A dedicated web worker is only accessible by the script that called it.

Main application:

var worker = new Worker('worker.js');
worker.addEventListener('message', function(msg) {
    console.log('Result from the worker:', msg.data);
});
worker.postMessage([2,3]);

worker.js:

self.addEventListener('message', function(msg) {
    console.log('Worker received arguments:', msg.data);
    self.postMessage(msg.data[0] + msg.data[1]);
});

Shared Workers

A shared worker is accessible by multiple scripts — even if they are being accessed by different windows, iframes or even workers.

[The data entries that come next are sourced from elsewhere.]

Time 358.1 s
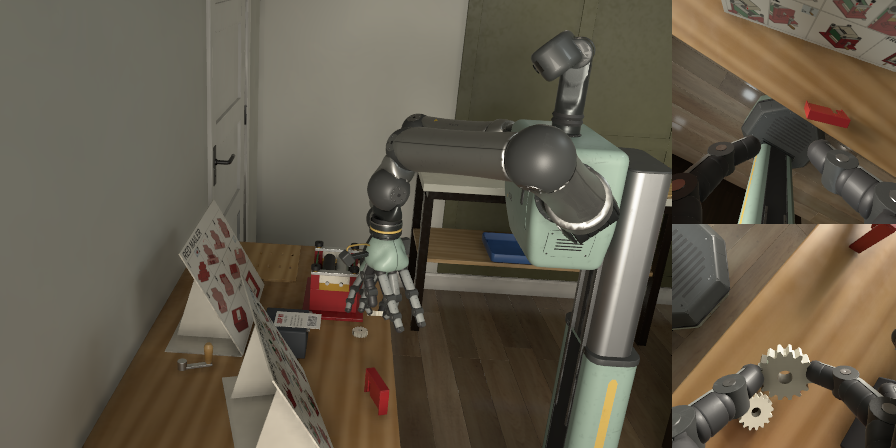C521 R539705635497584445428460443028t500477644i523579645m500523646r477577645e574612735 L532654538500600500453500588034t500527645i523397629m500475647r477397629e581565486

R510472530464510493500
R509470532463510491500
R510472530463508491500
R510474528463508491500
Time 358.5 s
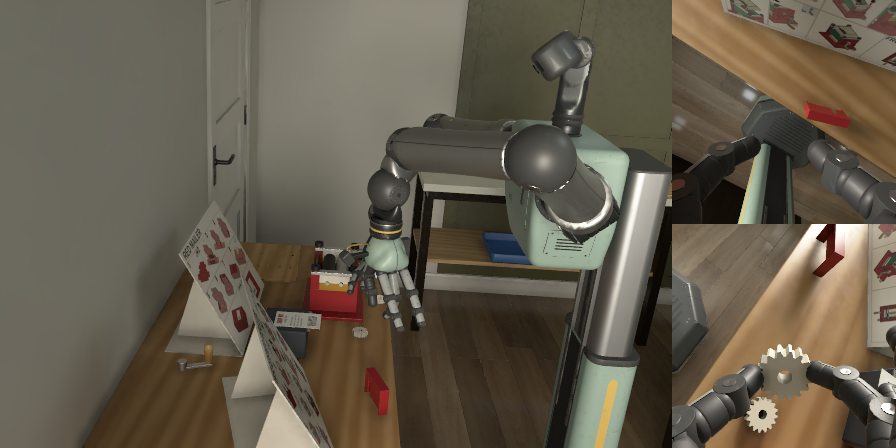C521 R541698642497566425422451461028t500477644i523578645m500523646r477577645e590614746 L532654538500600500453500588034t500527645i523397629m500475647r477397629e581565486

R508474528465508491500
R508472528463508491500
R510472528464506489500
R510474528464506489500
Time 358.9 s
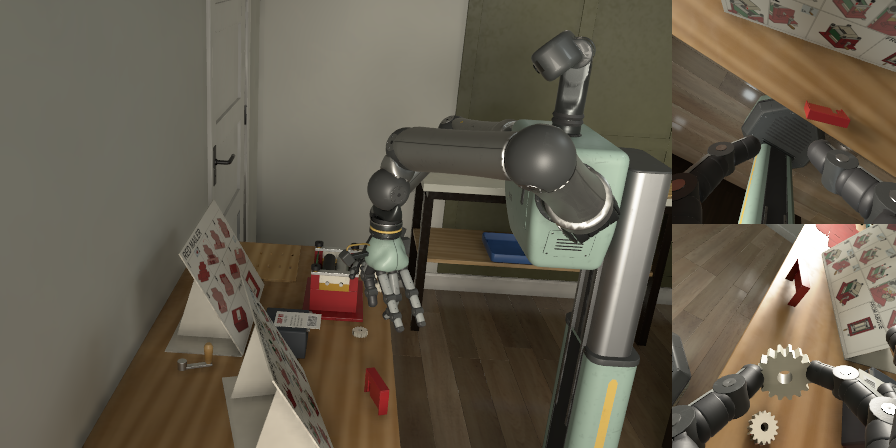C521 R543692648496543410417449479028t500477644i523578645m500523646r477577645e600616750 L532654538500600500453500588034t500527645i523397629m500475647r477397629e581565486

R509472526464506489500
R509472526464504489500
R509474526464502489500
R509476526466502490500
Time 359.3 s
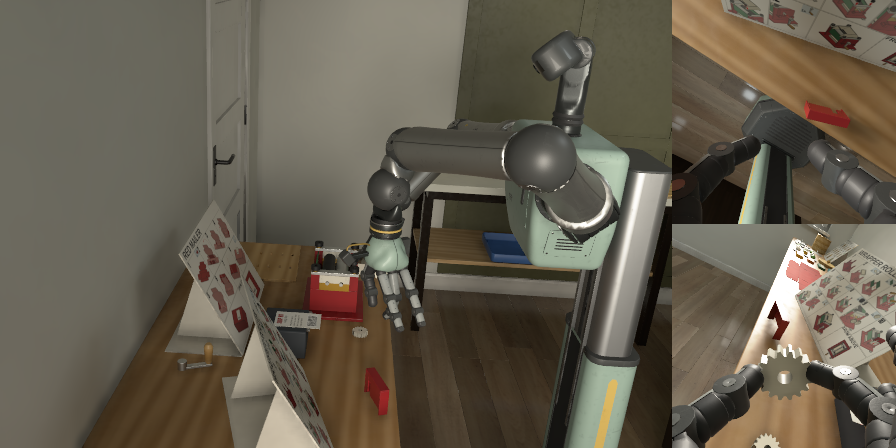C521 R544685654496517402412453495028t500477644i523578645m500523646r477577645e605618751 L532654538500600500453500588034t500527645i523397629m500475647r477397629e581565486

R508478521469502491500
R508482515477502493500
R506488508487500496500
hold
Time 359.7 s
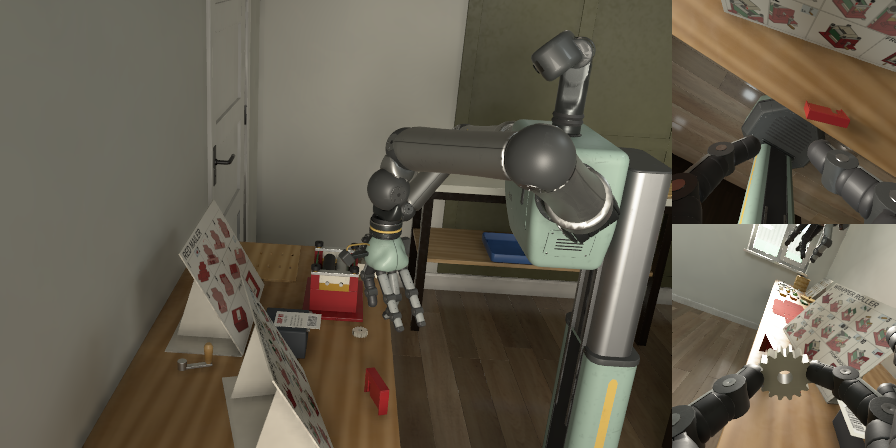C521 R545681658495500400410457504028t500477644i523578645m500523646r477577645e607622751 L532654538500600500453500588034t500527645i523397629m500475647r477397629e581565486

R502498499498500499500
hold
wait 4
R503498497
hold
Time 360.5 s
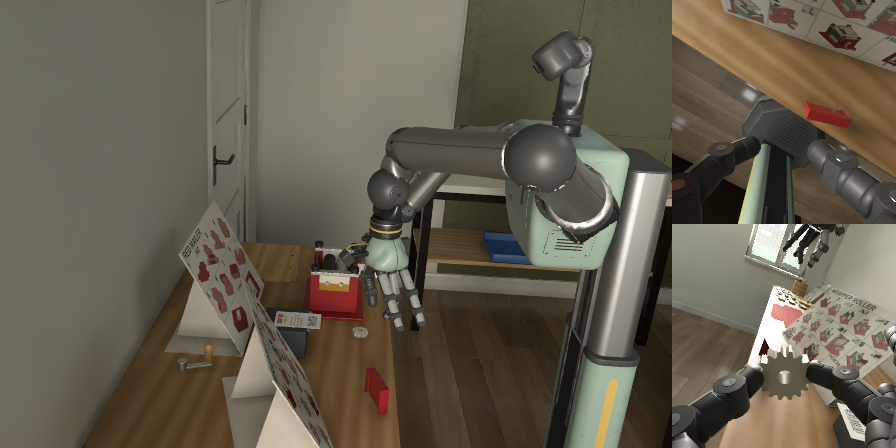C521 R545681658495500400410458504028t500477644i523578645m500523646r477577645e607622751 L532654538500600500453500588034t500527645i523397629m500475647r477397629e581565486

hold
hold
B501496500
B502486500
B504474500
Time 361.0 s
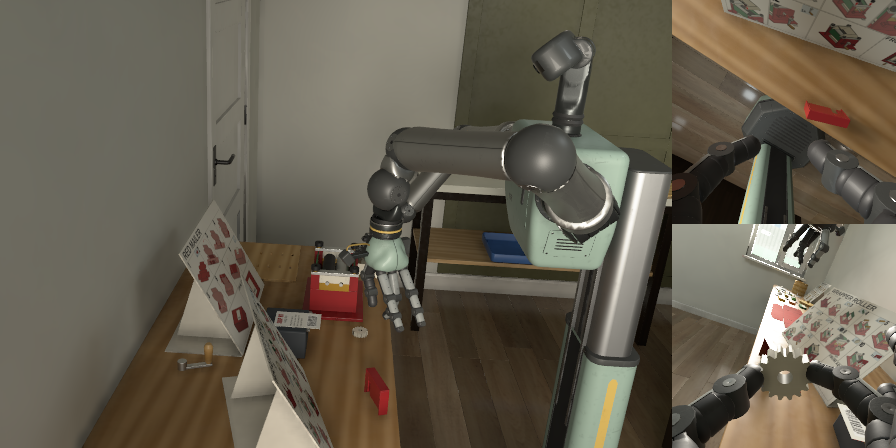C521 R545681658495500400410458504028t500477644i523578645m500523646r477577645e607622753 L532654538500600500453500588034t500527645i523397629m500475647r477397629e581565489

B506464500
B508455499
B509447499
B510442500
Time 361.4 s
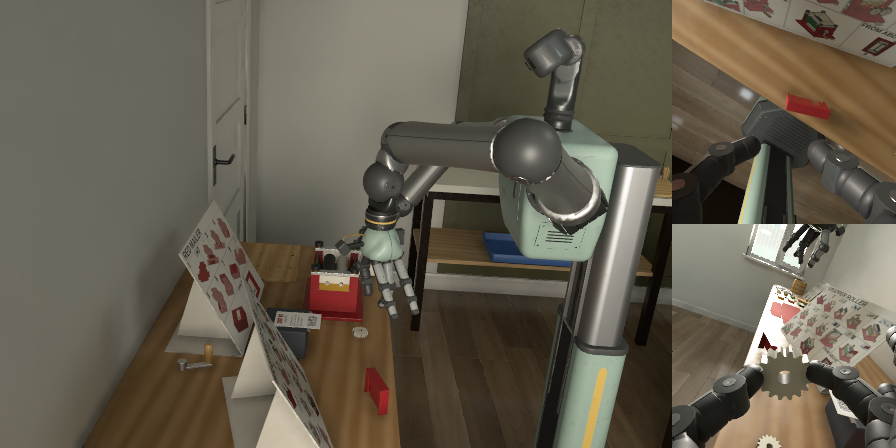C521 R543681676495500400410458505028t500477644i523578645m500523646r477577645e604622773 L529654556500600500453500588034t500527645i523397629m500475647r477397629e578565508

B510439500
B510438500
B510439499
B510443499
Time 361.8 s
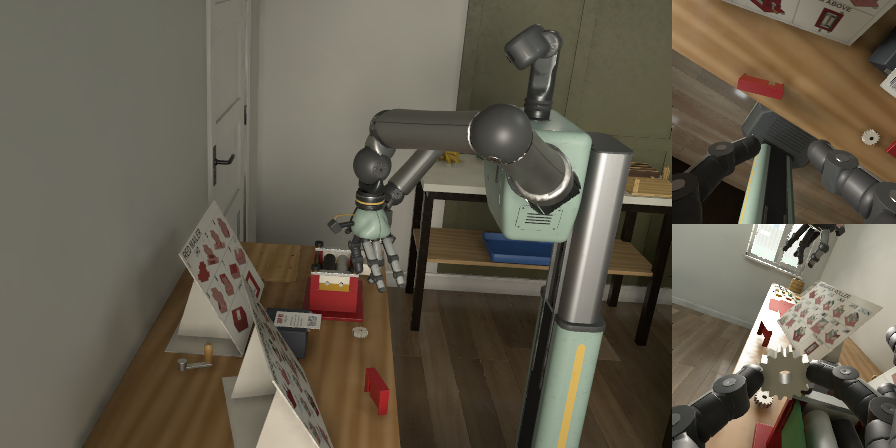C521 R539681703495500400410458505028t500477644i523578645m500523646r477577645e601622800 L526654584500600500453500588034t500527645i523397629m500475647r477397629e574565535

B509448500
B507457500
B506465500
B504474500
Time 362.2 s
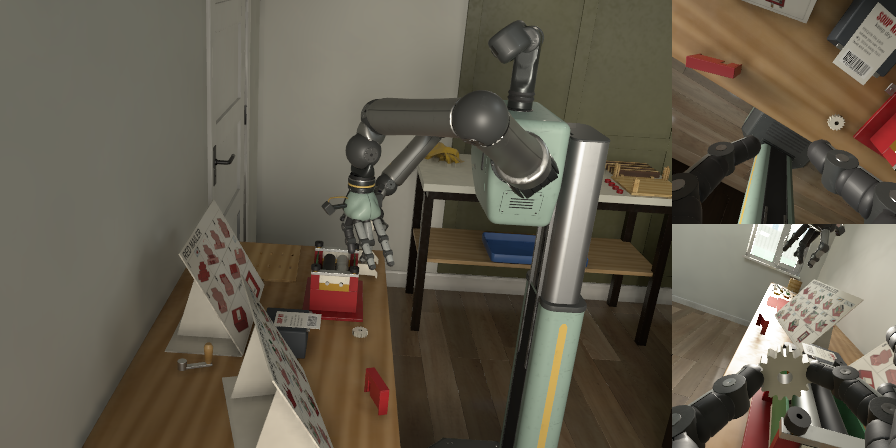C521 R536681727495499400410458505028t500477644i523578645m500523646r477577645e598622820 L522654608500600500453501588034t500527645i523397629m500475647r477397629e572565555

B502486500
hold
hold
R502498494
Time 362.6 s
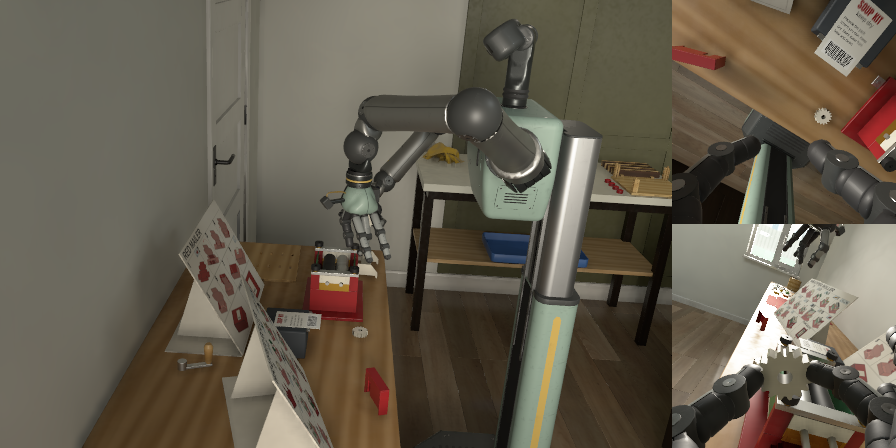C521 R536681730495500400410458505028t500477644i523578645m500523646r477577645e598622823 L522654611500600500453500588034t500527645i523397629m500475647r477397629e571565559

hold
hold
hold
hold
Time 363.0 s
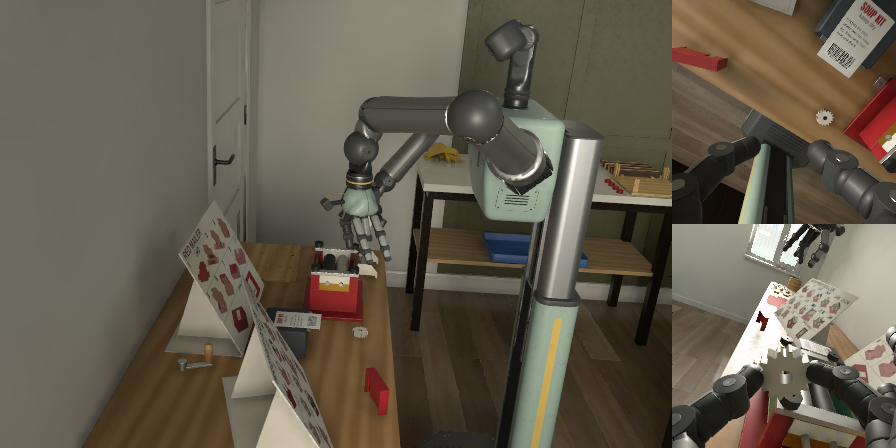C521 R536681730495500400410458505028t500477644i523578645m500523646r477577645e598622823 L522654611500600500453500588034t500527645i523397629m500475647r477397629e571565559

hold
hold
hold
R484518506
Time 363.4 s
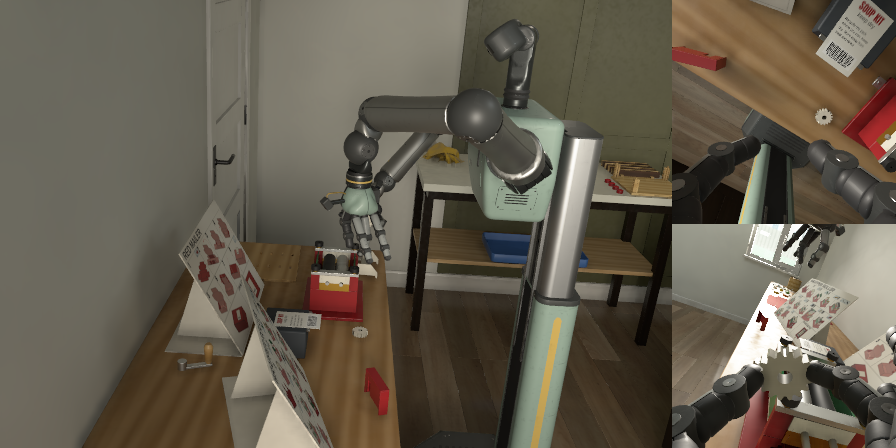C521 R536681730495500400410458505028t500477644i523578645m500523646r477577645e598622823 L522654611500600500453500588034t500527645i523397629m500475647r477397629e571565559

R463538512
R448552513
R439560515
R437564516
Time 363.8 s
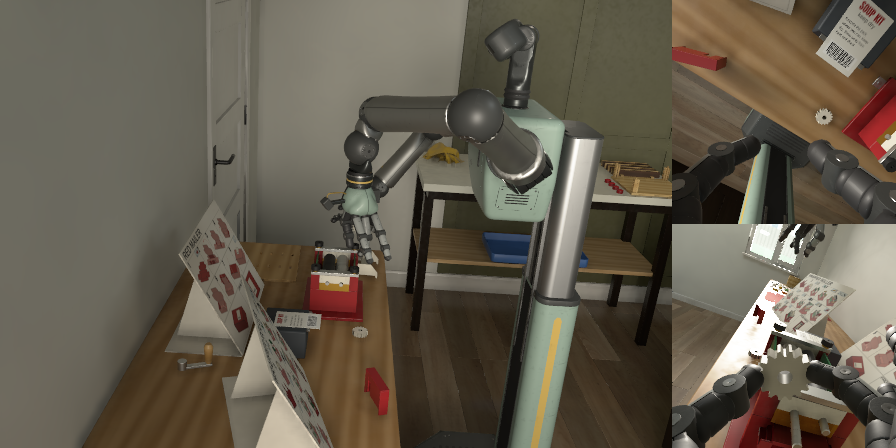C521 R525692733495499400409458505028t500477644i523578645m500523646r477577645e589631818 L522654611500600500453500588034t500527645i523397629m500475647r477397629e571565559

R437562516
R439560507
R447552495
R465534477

Creating a shared worker is very similar to how to create a dedicated one, but instead of the straight-forward communication between the main thread and the worker thread, you'll have to communicate via a port object, i.e., an explicit port has to be opened so multiple scripts can use it to communicate with the shared worker. (Note that dedicated workers do this implicitly)

Main application

var myWorker = new SharedWorker('worker.js');
myWorker.port.start();  // open the port connection

myWorker.port.postMessage([2,3]);

worker.js

self.port.start(); open the port connection to enable two-way communication

self.onconnect = function(e) {
    var port = e.ports[0];  // get the port

    port.onmessage = function(e) {
        console.log('Worker revceived arguemnts:', e.data);
        port.postMessage(e.data[0] + e.data[1]);
    }
}

Note that setting up this message handler in the worker thread also implicitly opens the port connection back to the parent thread, so the call to port.start() is not actually needed, as noted above.